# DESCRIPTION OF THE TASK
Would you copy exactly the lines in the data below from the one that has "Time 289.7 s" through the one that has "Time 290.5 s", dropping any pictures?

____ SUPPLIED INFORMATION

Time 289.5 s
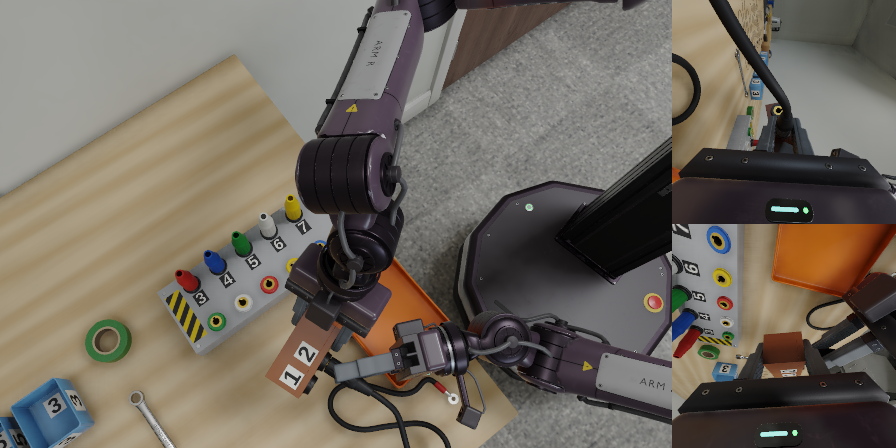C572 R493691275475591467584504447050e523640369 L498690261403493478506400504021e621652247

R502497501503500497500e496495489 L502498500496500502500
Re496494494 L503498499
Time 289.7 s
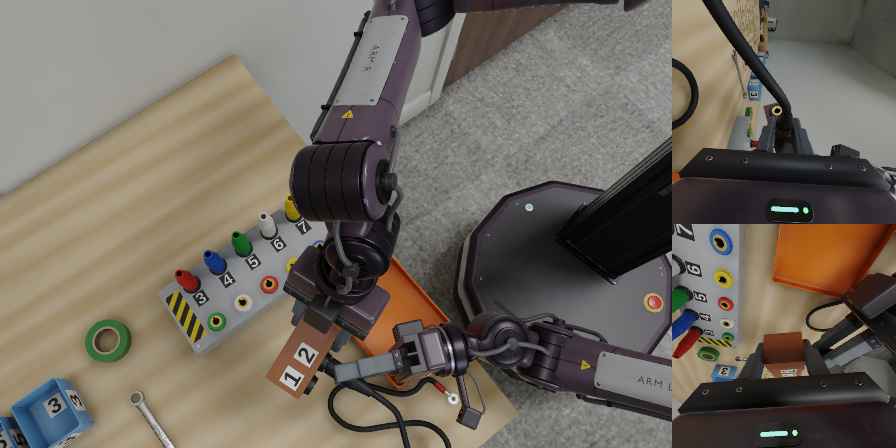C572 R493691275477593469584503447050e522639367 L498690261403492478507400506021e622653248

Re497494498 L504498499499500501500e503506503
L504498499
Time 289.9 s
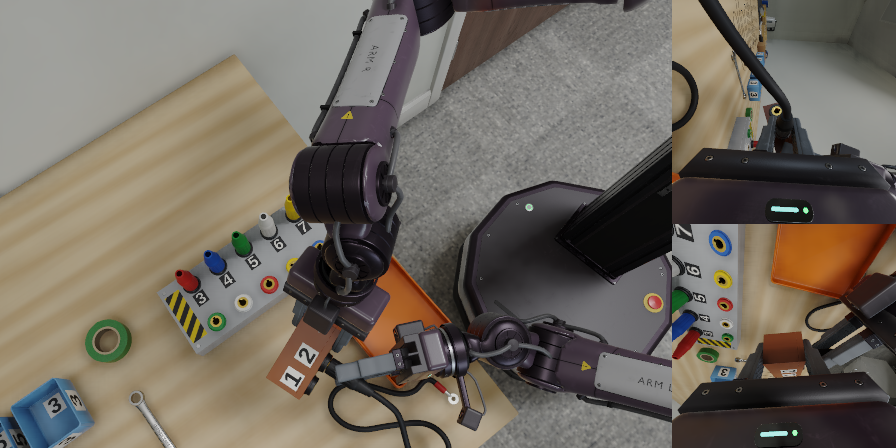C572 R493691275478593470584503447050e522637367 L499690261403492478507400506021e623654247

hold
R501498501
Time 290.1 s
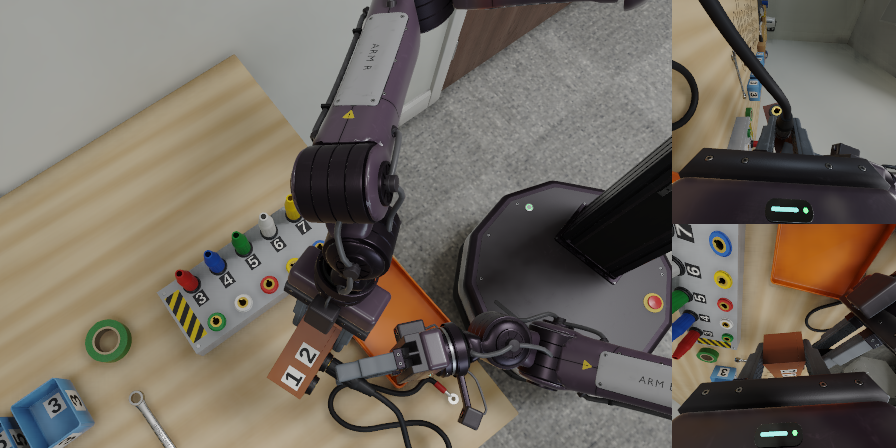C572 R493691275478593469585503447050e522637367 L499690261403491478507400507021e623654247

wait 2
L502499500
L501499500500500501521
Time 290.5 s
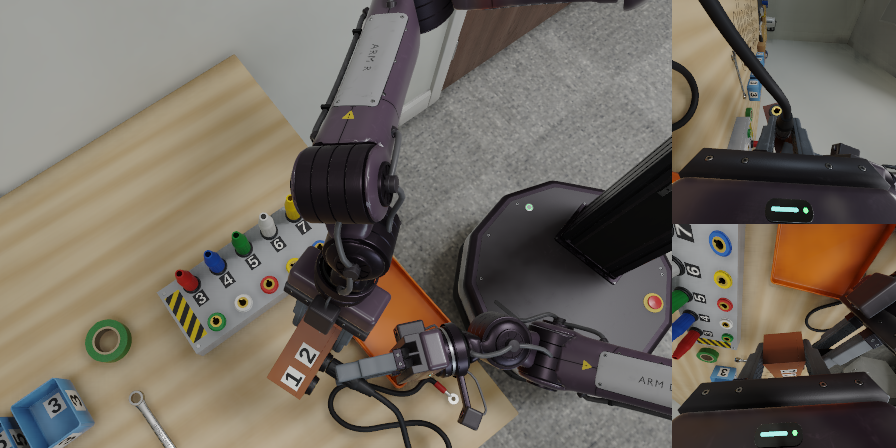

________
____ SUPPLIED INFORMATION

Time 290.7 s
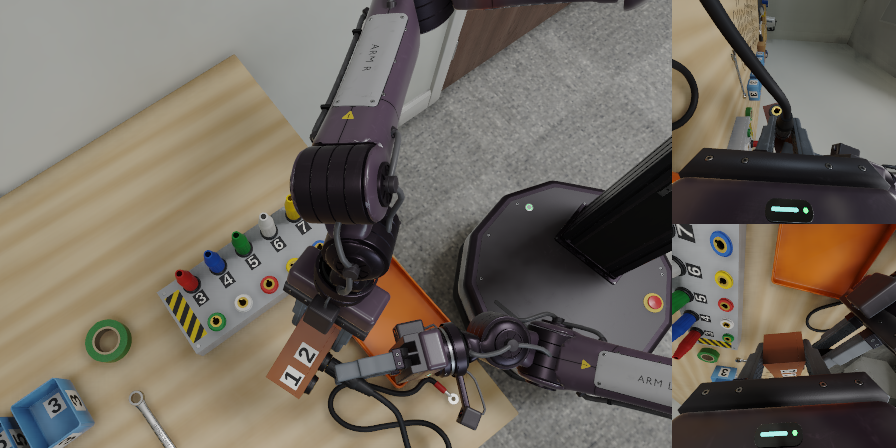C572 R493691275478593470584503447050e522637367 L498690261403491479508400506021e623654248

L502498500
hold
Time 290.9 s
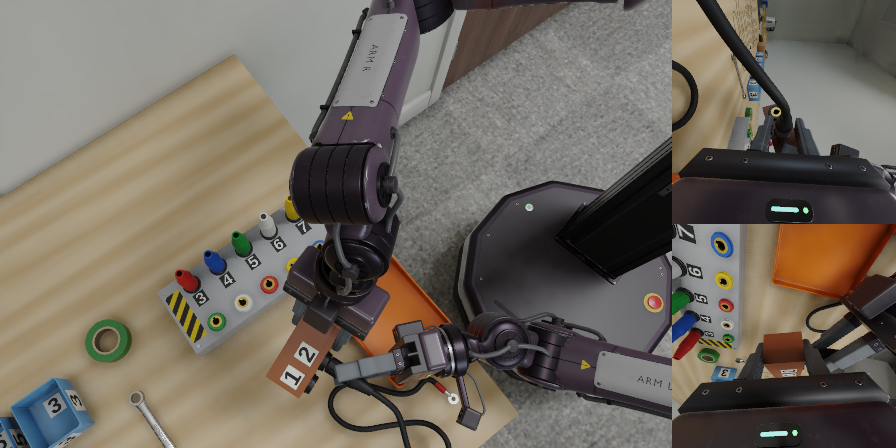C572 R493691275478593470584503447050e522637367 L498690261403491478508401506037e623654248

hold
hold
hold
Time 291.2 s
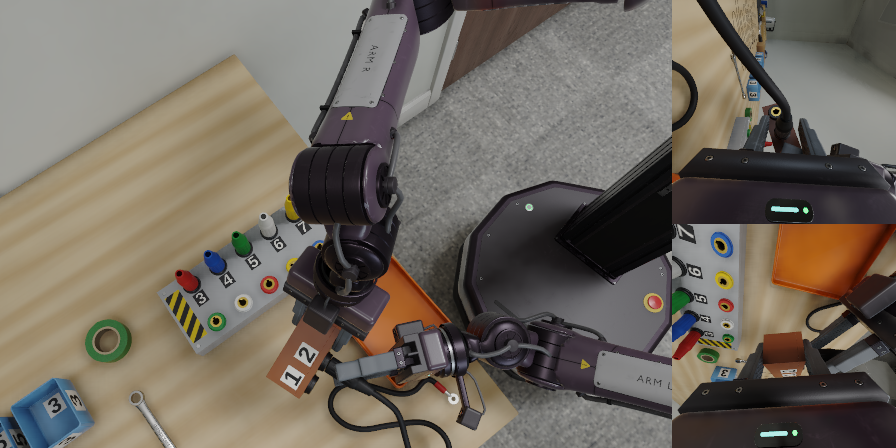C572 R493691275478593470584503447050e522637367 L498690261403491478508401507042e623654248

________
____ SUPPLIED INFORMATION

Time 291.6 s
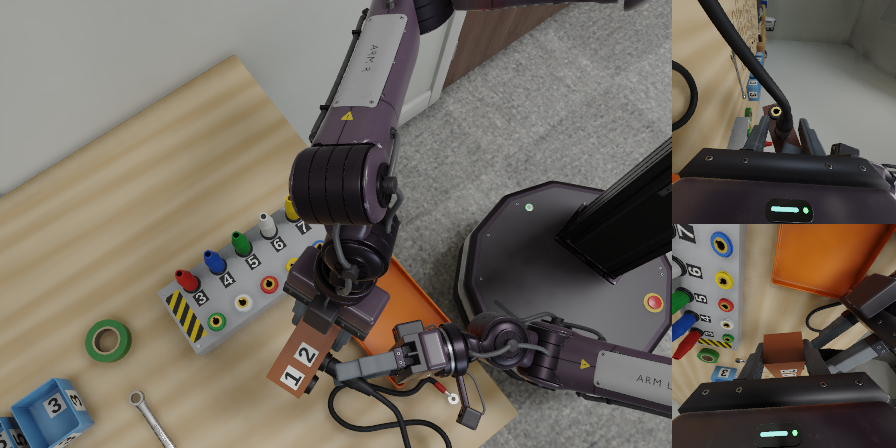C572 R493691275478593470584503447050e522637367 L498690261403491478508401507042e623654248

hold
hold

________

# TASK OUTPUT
Time 289.7 s
C572 R493691275477593469584503447050e522639367 L498690261403492478507400506021e622653248

Re497494498 L504498499499500501500e503506503
L504498499
Time 289.9 s
C572 R493691275478593470584503447050e522637367 L499690261403492478507400506021e623654247

hold
R501498501
Time 290.1 s
C572 R493691275478593469585503447050e522637367 L499690261403491478507400507021e623654247

wait 2
L502499500
L501499500500500501521
Time 290.5 s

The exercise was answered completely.